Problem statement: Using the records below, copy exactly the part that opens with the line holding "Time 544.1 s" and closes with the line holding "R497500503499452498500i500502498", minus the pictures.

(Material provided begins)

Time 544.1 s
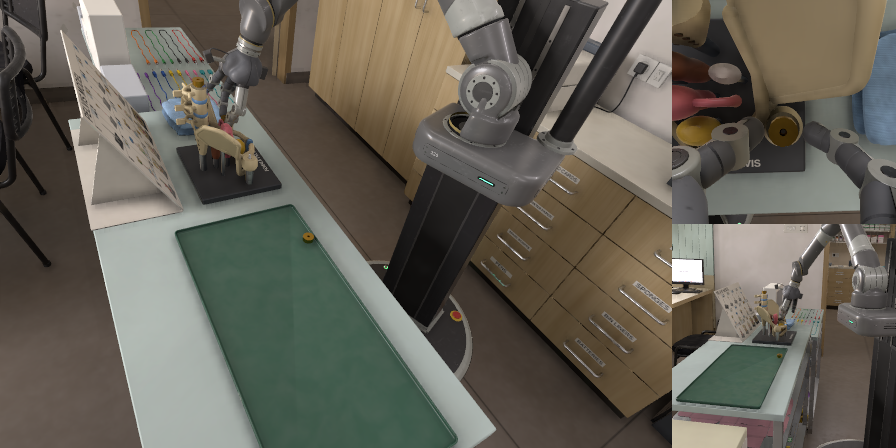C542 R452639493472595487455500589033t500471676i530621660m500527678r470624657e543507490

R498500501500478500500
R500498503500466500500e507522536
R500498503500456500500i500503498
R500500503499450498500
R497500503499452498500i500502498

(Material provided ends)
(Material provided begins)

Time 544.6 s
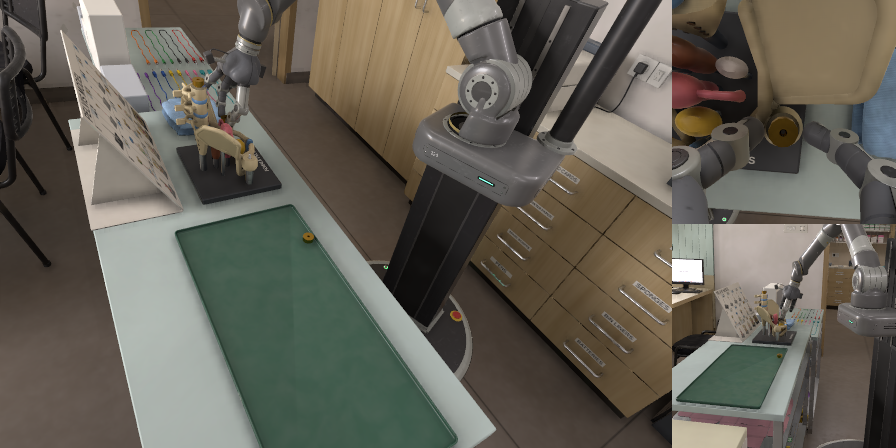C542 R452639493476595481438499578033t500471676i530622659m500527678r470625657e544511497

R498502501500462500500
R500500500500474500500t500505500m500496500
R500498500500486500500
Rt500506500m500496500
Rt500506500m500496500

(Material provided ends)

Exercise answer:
Time 544.1 s
C542 R452639493472595487455500589033t500471676i530621660m500527678r470624657e543507490

R498500501500478500500
R500498503500466500500e507522536
R500498503500456500500i500503498
R500500503499450498500
R497500503499452498500i500502498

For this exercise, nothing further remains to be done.